Harry und Aladdin 

Knapp neun Jahre nach dem Erscheinen des letzten Harry-Potter-Bandes ist London wieder im Potter-Fieber. Nicht nur Waterstones veranstaltet zum Erscheinen des „achten Bandes“ „Harry Potter and the cursed child“ zu Mitternacht Verkaufsaktionen. Es handelt sich eigentlich um das Skript zum gleichnamigen Theaterstück, von dem seit dem 7. Juni Previews gezeigt wurden. Die offizielle Uraufführung fand am 30. Juli 2016 im Palace-Theatre in London statt. Ein Tag später erschien das Skript in Buchform.

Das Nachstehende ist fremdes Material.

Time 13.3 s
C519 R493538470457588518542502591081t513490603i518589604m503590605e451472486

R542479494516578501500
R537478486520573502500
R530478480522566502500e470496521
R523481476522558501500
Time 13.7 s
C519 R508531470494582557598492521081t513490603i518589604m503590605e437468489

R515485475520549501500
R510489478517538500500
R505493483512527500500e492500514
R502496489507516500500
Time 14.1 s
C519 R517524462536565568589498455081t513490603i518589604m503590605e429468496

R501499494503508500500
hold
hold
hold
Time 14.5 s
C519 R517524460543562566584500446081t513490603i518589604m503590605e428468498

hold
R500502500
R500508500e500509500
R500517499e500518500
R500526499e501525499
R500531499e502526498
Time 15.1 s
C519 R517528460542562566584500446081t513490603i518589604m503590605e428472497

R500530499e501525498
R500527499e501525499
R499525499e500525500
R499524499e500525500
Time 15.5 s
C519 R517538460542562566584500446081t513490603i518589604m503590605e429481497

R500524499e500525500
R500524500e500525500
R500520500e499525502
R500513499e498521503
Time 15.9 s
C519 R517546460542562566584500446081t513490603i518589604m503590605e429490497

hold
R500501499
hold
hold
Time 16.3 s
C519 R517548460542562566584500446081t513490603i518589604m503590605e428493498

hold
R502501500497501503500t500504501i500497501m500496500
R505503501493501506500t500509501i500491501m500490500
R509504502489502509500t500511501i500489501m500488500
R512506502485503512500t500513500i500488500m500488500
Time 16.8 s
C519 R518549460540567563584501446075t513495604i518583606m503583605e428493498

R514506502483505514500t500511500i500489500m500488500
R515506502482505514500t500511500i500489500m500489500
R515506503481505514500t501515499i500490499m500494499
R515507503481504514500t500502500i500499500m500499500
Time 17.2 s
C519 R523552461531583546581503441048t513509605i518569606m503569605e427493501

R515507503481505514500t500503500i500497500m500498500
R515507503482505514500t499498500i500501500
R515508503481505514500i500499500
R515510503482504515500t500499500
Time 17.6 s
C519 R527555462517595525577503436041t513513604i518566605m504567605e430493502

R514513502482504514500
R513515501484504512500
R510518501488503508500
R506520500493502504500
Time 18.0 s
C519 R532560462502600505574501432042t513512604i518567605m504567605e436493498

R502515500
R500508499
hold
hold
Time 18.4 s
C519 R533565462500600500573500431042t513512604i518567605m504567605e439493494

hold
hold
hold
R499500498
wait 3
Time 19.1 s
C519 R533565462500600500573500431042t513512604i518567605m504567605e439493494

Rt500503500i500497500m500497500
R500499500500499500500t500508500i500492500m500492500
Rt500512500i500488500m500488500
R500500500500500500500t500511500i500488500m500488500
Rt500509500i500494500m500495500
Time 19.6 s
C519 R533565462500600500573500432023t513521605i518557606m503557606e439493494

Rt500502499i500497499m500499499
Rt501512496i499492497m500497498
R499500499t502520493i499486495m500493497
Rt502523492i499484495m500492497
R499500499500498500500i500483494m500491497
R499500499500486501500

Für „Harry Potter and the cursed child“ hatte ich natürlich keine Karten (erst im August gelingt es mir, Karten für Juni 2017 zu ergattern), aber für „Aladdin“. „Aladdin“, das Musical zu dem gleichnamigen Disney-Zeichentrickfilm von 1992, feierte bereits am Broadway Erfolge. 2015 kam das Musical nach Hamburg und feierte am 15. Juni 2016 Premiere im Prince Edward Theatre in London. Trevor Dion Nicholas überzeugt im West End als Genie, nachdem er bereits am Broadway als Zweitbesetzung des Lampengeistes auftrat. Allerdings tritt er mit dem Song „Friends like me“ erst zum Ende des ersten Aktes auf. Bis zu diesem Zeitpunkt ist die Show etwas langsam. Auch die Chemie zwischen Aladdin und Jasmine fehlt. Die Sidekicks Abu (Aladdins Affe) und Rajah (der Tiger) hat man leider für das Musical gestrichen und Jajo ist kein Papagei mehr. Warum die Schauspieler – bis auf Trevor Dion Nicholas – Briten mit aufgesetztem amerikanischen Akzent singen, erschließt sich mir nicht. Mein Eindruck von dem Musical ist eher gemischt, ich bevorzuge den Zeichentrickfilm. Wenigstens wurde für das Muscial der Song „Proud of your boy“ verwendet. Den Titel hatte Howard Ashman kurz vor seinem Tod für seine Eltern geschrieben, er wurde dann aber aus dem Soundtrack für den Zeichentrickfilm gestrichen. Im Musical findet er nun Verwendung.